Under these standards and for the reasons set out above, the undersigned finds that Rios and Wagner have not carried their burden to show that the dismissal of Shearer's evading arrest/detention prosecution on the motion of the Dallas County District Attorney providing that “Defendant has completed the conditions per the agreement,” Dkt. No. 15-1 at 4, counts as “a conviction for the purposes of Heck” where they rely on that court order alone without further explanation of the state court's disposition of the prosecution and where the state court record of which the Court may take judicial notice offers no further explanation.
The Court should therefore deny the motion to dismiss without prejudice to the Heck defense being reasserted later in this proceeding, including through a motion for summary judgment.
Recommendation
The Court should deny Defendants Christopher Wagner and Ashley Rios's motion to dismiss the illegal detention claim under Federal Rule of Civil Procedure 12(b)(6) because that claim is barred by Heck v.
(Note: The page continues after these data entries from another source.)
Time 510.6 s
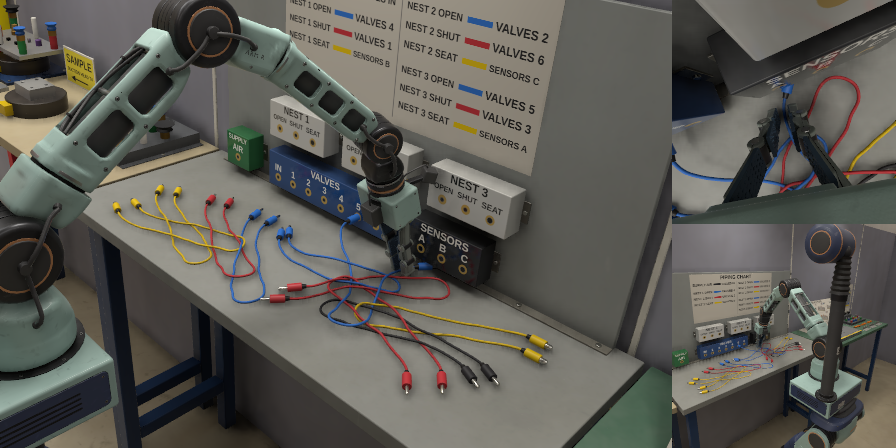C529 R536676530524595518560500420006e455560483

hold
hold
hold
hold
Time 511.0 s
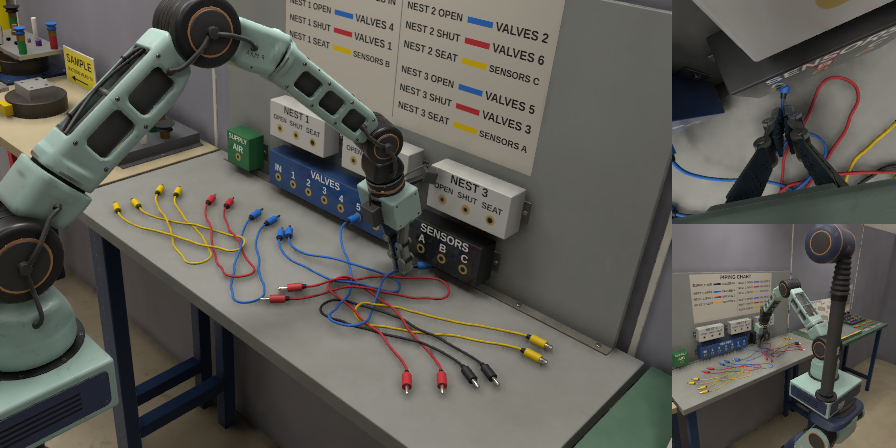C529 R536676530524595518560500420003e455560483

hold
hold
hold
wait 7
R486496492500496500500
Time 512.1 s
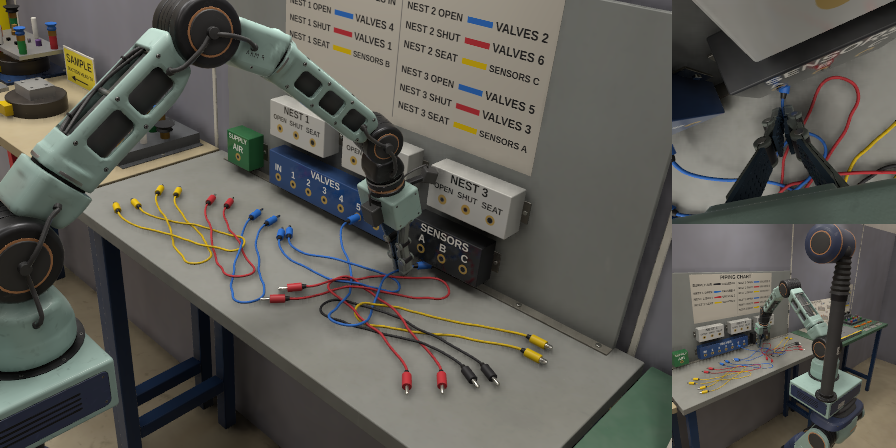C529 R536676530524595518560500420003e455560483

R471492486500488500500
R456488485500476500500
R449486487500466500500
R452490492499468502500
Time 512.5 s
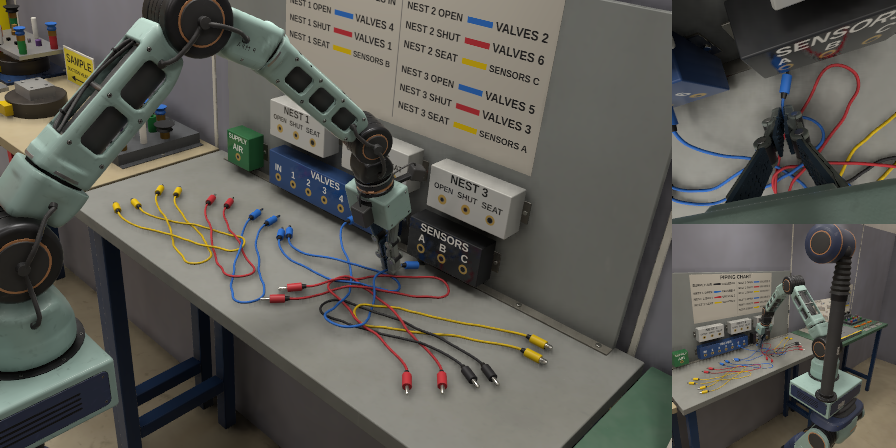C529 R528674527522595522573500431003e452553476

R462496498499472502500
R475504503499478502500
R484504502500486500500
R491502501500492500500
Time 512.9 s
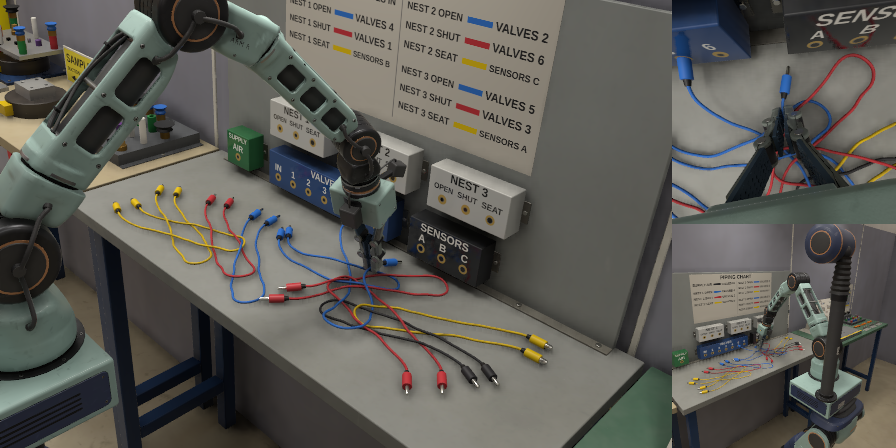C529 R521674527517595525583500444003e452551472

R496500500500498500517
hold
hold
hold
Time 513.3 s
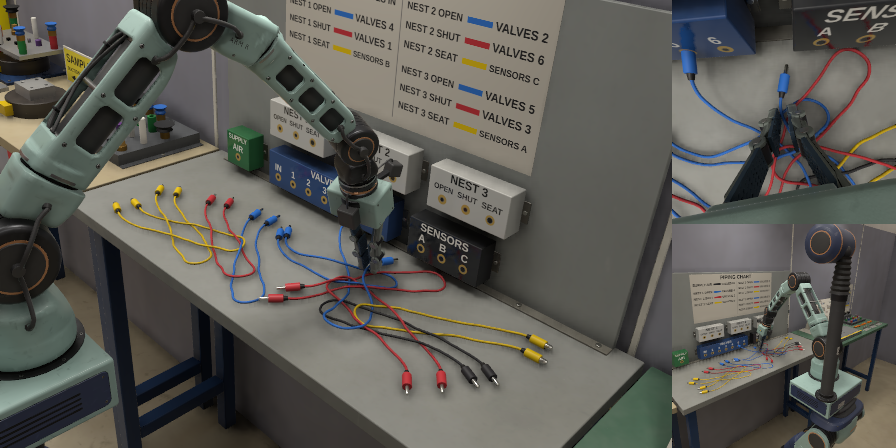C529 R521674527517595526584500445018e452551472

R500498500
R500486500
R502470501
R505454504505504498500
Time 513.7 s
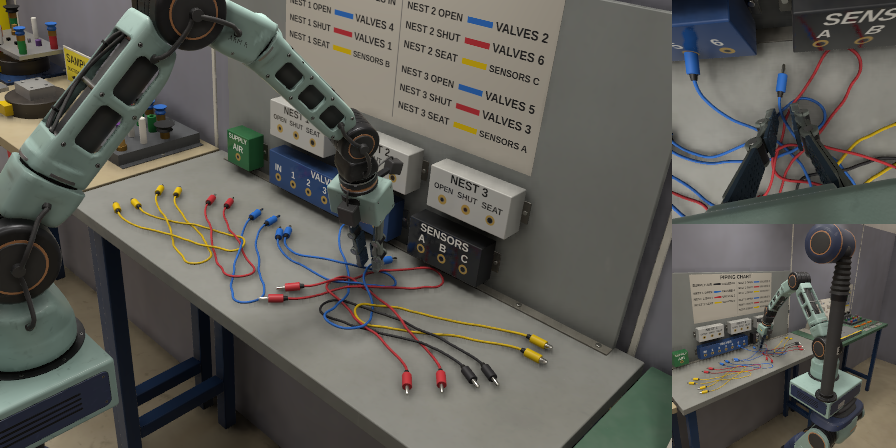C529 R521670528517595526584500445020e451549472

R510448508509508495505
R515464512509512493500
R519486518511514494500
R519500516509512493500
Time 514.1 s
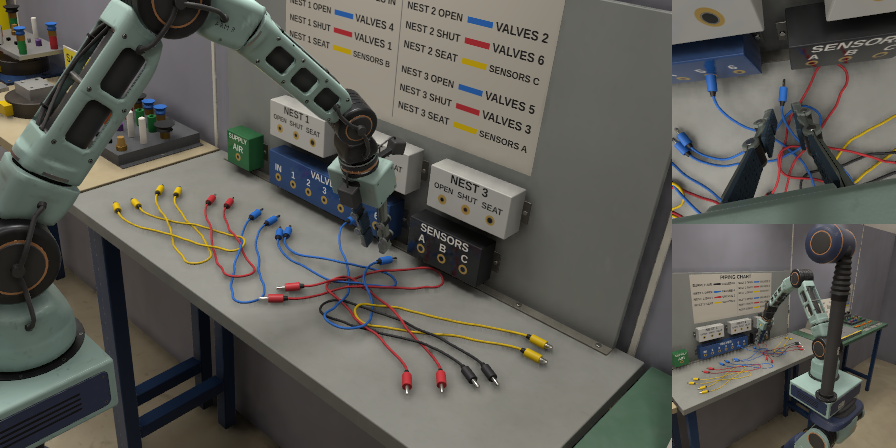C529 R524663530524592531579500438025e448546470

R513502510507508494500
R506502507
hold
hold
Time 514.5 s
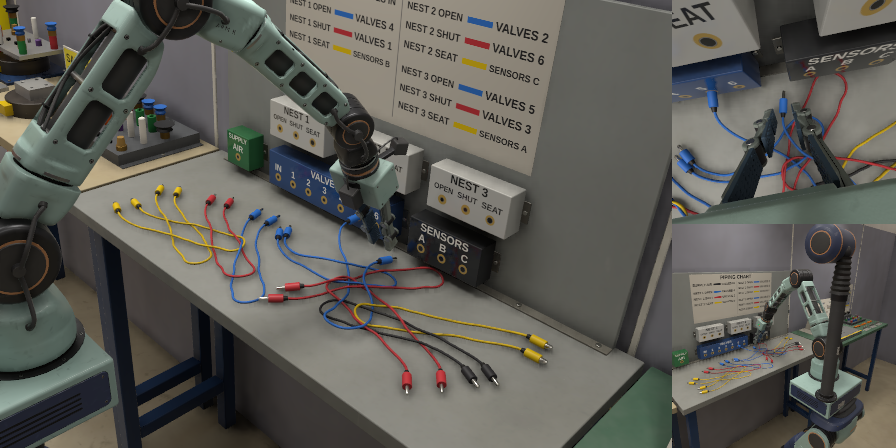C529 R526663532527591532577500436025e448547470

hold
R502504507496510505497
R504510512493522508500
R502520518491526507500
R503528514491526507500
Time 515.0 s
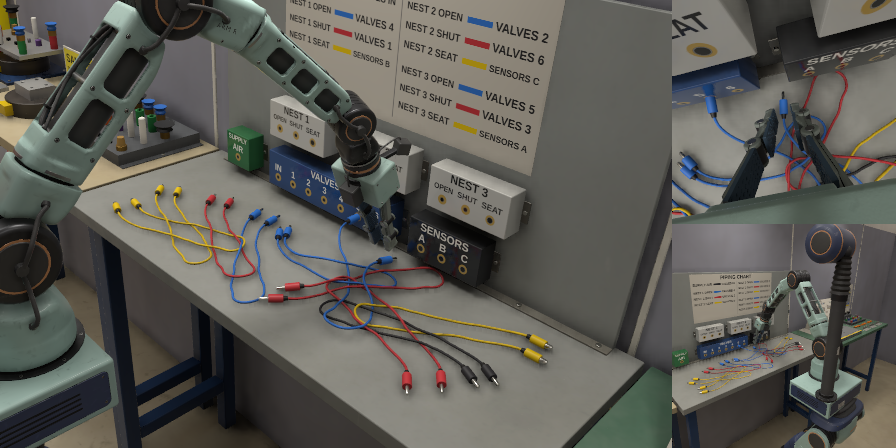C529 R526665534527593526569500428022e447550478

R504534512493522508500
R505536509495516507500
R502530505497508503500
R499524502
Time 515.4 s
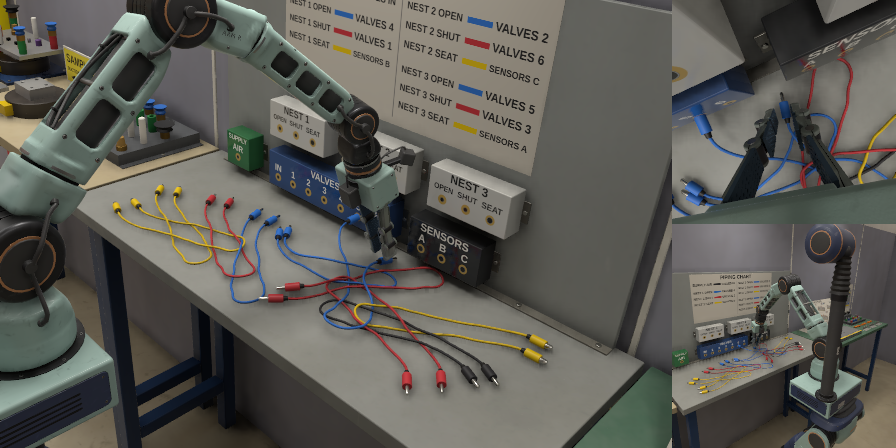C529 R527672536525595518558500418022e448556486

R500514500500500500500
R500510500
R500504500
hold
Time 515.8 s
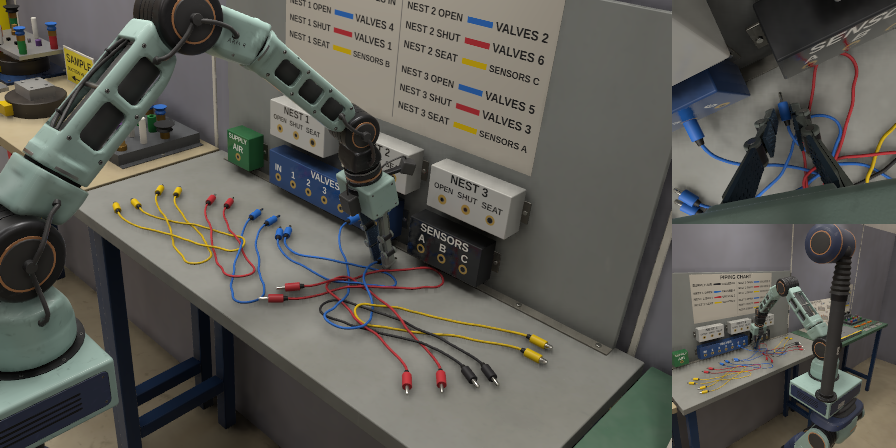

Humphrey, 512 U.S. 477 (1994) [Dkt. No. 15].
A copy of these findings, conclusions, and recommendation shall be served on all parties in the manner provided by law. Any party who objects to any part of these findings, conclusions, and recommendation must file specific written objections within 14 days after being served with a copy. See 28 U.S.C. § 636(b)(1); FED. R. CIV. P. 72(b). In order to be specific, an objection must identify the specific finding or recommendation to which objection is made, state the basis for the objection, and specify the place in the magistrate judge's findings, conclusions, and recommendation where the disputed determination is found. An objection that merely incorporates by reference or refers to the briefing before the magistrate judge is not specific. Failure to file specific written objections will bar the aggrieved party from appealing the factual findings and legal conclusions of the magistrate judge that are accepted or adopted by the district court, except upon grounds of plain error. See Douglass v. United Servs. Auto. Ass'n, 79 F.3d 1415, 1417 (5th Cir. 1996).